A schematic depicting flow of information to estimate an AOP-based Margin of Exposure. The AOP-derived MOE is the ratio of the PBPK model-derived in vivo exposure needed for the chemical to illicit biological activity (as described by the AOP) to the chemical’s environmental exposure estimate. The steps needed for the derivation of the in vivo exposure levels are depicted using the solid lines. The dashed lines represent steps taken to estimate environmental exposure levels. An AOP is used to select chemicals and determine their toxicity potential using in vitro HTS data. The chemicals are queried for any documented tissue levels (eg, blood or urine in literature or using NHANES data). If this data are available, the PBPK model for the mother is used to reconstruct Life-Time exposure (ENV_EXPOSURE) (as was shown for PFOS). If this data is not available, elaborate exposure models such as SHEDS-HT is used to estimate environmental exposures (ENV_EXPOSURE). Similarly, using the in vitro levels in target tissue (eg, fetal blood), the AOP_EXPOSURE is constructed by the PBPK model. The AOP-based Margin of Exposure is estimated as the ratio of the AOP_EXPOSURE to ENV_EXPOSURE.

MATERIALS AND METHODS

Overall life-stage PBPK model

Physiological descriptions of life-stages for fetus, neonate, growing child, and pregnant woman were considered in the overall PBPK model (Figure 2). The inclusion of the life-stages was intended for the purpose of estimating maternal blood levels during pregnancy as a result of lifetime exposure to chemicals suspected of bioaccumulation to varying degrees. The life-stage PBPK model was applied by assuming initial blood levels of the chemicals to be negligible for a neonate at birth. Afterwards, model simulations starts by considering increasing chemical oral intake rate based on increasing bodyweight of a neonate and continues until adulthood and during pregnancy (conception was assumed to occur at age 25 years). During pregnancy, the model is extended to include a fetal PBPK submodel to predict in vivo chemical concentrations in fetal blood. For every life-stage, the predicted blood concentrations can be related to in vitro dose–response data obtained from HTS assays in view of the AOP of concern

FIG. 2.

FIG. 2

Schematic of the Life-Stage PBPK Model compartments and time line. Growing child is modeled using a PBPK model until conception (assumed at age 25). The PBPK model is then converted to a pregnancy one and included a fetal sub-model. The fetal sub-model illustrates the directions of blood flow as the chemical(s) is distributed to fetal tissues with descriptions for shunts (ductus venosus DV, and ductus arteriosus DA) and the foramen ovale (FO) in the heart. Influence of the shunts and FO is reduced until they disappear as the fetus is born and the submodel continues to describe a neonate.

Physiological parameters for the neonate, infant, growing child, and nonpregnant woman were obtained from the literature (Brown et al., 1997; Clewell et al., 2007; Gentry et al., 2003). Information on body growth for female children and adults were obtained from the National Center for Health Statistics. Partition coefficients for the four selected chemicals were obtained using ADMET Predictor and GastroPlus software (Simulations Plus, California). Oral absorption constants for each chemical were also obtained using GastroPlus and are described by first order kinetics using a first order constant rate Ka (h1).
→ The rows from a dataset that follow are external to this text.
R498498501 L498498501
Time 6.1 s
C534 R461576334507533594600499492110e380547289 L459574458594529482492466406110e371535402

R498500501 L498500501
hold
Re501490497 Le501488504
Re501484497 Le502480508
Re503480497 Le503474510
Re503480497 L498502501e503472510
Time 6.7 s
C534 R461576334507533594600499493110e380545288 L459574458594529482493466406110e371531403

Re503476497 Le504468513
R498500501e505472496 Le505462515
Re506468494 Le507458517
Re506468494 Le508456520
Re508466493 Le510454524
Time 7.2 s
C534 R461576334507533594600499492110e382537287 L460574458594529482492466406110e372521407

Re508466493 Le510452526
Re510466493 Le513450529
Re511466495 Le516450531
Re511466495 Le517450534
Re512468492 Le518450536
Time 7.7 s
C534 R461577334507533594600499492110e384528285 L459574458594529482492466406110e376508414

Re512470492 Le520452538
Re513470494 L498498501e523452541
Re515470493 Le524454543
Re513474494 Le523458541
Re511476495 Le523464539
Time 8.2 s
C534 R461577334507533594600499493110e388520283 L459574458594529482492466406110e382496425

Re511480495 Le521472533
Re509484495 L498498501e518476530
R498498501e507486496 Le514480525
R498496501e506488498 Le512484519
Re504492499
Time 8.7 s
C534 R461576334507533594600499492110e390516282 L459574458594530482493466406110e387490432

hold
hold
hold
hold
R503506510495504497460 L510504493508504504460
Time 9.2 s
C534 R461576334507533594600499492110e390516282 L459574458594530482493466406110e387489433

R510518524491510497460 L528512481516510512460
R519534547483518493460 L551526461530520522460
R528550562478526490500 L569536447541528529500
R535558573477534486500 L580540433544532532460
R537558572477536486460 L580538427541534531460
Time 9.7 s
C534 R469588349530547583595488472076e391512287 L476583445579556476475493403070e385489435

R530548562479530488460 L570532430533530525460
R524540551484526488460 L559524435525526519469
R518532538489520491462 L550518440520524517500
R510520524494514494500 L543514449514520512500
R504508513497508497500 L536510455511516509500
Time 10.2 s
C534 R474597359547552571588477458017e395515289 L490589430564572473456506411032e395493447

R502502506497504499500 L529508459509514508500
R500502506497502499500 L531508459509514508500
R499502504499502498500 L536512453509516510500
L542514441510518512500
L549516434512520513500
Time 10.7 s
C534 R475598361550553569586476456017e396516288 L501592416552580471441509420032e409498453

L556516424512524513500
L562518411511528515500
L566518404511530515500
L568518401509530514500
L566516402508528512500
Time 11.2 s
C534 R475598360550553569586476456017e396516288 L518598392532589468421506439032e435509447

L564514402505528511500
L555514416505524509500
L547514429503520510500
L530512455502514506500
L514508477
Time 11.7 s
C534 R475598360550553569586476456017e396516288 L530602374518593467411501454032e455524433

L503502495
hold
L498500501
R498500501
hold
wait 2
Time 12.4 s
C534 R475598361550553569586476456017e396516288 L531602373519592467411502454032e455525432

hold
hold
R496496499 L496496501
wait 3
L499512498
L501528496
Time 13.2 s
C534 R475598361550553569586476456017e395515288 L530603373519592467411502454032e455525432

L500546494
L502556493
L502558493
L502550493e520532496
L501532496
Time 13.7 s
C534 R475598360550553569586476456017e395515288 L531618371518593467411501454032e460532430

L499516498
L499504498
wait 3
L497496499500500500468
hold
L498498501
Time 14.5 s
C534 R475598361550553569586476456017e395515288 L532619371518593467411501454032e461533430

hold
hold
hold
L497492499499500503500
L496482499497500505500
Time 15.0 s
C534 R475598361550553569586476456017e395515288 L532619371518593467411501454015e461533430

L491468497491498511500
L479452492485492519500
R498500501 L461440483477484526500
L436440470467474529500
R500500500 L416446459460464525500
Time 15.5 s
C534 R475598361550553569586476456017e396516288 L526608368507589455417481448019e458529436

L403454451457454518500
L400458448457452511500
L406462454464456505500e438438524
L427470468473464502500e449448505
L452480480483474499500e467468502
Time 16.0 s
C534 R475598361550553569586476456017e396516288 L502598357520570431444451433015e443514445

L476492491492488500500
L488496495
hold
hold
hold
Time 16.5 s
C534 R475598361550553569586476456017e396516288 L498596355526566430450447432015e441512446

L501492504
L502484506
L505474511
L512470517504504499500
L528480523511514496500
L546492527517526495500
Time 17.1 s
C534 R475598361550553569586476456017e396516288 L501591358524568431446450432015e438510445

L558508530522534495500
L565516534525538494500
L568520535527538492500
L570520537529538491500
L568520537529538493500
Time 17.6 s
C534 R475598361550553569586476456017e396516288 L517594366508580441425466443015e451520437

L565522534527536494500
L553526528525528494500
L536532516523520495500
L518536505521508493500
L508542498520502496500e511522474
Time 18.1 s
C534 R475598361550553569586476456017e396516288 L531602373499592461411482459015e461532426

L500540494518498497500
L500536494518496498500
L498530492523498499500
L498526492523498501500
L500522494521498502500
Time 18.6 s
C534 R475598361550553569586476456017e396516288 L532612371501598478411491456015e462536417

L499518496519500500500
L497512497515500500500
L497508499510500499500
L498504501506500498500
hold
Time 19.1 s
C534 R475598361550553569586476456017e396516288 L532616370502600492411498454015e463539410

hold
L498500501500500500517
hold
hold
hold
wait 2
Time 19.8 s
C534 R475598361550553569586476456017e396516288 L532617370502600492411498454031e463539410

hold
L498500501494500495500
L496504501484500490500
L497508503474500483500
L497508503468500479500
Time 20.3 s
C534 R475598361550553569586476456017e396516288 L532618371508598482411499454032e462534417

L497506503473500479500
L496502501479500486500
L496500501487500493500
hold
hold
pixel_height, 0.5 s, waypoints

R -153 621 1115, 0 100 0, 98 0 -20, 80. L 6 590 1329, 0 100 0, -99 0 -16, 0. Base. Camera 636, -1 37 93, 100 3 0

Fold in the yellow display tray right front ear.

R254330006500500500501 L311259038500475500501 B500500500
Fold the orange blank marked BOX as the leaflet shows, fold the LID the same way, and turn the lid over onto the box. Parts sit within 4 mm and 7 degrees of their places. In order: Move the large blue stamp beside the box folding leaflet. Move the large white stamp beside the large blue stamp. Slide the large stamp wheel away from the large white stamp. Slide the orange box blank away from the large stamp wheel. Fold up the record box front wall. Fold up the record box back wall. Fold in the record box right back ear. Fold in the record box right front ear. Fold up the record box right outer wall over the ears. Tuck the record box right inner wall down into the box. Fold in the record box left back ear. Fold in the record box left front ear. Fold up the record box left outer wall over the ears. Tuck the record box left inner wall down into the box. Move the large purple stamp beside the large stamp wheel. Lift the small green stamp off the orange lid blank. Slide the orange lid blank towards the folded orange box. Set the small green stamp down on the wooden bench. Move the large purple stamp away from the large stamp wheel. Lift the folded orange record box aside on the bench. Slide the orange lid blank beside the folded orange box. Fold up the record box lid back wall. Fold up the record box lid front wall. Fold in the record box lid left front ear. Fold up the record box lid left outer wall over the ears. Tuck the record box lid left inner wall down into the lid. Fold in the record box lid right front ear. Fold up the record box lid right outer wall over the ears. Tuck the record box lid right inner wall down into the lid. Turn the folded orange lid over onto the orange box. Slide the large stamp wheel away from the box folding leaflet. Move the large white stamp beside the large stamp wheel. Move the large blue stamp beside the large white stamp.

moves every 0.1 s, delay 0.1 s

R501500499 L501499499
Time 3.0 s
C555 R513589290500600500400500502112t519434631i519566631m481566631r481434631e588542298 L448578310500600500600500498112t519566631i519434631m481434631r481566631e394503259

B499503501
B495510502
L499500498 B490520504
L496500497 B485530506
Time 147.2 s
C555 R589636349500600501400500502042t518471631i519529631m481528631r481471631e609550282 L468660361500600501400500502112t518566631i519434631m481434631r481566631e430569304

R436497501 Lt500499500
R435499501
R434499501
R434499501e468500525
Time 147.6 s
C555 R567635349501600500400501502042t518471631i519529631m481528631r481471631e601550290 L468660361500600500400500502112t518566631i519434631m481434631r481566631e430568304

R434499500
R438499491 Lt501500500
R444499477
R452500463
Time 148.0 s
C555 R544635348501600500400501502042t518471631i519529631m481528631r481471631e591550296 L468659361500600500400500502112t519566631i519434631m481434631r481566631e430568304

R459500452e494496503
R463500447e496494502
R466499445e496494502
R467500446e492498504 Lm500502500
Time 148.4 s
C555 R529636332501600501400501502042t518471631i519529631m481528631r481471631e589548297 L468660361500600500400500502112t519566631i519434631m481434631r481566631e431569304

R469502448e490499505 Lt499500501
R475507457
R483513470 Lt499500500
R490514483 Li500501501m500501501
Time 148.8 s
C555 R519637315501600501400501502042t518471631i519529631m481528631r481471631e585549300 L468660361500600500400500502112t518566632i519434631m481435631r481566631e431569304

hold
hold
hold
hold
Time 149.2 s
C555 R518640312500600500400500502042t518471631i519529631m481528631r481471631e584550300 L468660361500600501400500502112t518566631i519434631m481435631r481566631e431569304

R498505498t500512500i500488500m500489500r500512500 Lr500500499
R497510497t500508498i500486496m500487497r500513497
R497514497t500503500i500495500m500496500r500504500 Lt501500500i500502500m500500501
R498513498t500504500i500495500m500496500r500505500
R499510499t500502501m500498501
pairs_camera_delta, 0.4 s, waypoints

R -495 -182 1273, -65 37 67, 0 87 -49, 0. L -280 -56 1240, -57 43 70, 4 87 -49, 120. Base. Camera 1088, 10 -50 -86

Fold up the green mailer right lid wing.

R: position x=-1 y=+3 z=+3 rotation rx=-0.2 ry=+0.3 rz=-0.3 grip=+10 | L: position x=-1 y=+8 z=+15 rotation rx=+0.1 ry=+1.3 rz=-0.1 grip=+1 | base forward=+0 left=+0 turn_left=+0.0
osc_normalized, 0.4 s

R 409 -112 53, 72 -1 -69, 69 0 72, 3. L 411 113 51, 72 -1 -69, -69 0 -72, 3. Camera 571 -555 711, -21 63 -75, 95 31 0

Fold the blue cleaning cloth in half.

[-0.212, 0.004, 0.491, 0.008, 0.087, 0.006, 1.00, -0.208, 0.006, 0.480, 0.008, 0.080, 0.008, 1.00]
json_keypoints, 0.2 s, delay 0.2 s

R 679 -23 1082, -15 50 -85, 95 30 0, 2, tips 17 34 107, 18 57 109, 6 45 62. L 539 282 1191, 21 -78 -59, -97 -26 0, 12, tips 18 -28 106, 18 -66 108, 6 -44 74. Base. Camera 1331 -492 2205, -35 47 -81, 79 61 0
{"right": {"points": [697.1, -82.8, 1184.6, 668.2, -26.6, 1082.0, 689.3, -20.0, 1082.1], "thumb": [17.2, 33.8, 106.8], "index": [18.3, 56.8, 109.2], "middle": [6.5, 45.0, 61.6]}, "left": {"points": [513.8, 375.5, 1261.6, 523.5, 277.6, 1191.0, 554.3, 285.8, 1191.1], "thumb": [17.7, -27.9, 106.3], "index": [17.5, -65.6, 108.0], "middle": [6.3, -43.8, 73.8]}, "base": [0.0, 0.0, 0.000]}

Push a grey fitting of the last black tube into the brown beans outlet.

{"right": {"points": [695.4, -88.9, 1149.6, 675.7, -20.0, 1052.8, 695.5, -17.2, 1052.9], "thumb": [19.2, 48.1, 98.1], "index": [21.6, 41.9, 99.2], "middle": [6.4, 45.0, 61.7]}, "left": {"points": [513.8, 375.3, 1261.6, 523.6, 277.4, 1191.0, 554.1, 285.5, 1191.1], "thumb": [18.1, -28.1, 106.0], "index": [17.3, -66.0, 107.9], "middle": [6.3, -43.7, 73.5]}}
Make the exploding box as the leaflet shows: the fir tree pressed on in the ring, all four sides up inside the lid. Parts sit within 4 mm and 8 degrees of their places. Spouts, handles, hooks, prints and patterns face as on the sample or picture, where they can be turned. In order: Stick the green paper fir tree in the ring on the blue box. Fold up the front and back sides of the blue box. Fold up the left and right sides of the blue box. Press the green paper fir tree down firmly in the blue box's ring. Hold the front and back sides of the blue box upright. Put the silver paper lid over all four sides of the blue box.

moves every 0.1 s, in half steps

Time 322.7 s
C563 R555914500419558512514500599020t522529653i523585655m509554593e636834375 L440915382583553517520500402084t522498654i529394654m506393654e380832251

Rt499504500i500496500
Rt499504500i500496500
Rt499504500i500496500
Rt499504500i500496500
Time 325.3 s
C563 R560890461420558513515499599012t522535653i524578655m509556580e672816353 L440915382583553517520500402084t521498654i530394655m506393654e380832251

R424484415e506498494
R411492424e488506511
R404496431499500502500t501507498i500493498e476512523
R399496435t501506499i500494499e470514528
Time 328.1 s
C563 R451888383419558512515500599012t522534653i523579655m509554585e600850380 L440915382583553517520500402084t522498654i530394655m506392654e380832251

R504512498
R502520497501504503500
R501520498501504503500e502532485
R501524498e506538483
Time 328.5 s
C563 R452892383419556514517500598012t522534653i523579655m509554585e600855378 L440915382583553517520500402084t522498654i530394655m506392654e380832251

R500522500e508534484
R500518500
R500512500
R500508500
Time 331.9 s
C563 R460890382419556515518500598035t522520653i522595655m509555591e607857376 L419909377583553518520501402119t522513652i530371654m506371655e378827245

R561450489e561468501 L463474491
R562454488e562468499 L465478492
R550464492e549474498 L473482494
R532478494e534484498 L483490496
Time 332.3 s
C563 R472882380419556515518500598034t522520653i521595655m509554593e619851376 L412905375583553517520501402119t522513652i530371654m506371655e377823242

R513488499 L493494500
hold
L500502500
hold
PBPK parameters for the growing child

The PBPK submodel for the neonate/infant and growing child to adulthood (before pregnancy) included tissue compartments for skin, fat, brain, mammary, uterus, kidney, liver, lung, and slowly and rapidly perfused tissue. The volumes of the tissue compartments were linearly scaled, using tissue fractions from published literature based on increasing bodyweight (Brown et al., 1997). Blood flows to the compartments were also scaled linearly as a fraction of total cardiac output which was described using the following equation (Jegier et al., 1963).

x=60*(0.066*BWt+1.4)

where x is cardiac output (l/h), and BW(t) (kg) is body weight of an infant at time t (h).

Clearance of the chemicals during childhood growth was described via hepatic metabolism and systemic renal excretion. Temporal in vivo hepatic clearance rates were accounted for by linearly scaling values obtained from HTS in vitro hepatic clearance rates as described later in the hepatic clearance IVIVE section. This linear scaling for hepatic metabolism was adequate for life-time exposure situations as was illustrated when compared with available enzyme ontogeny information (as shown later for CYP1A2 ontogeny example in the results section). Temporal change in renal clearance was scaled based on body surface area (SA).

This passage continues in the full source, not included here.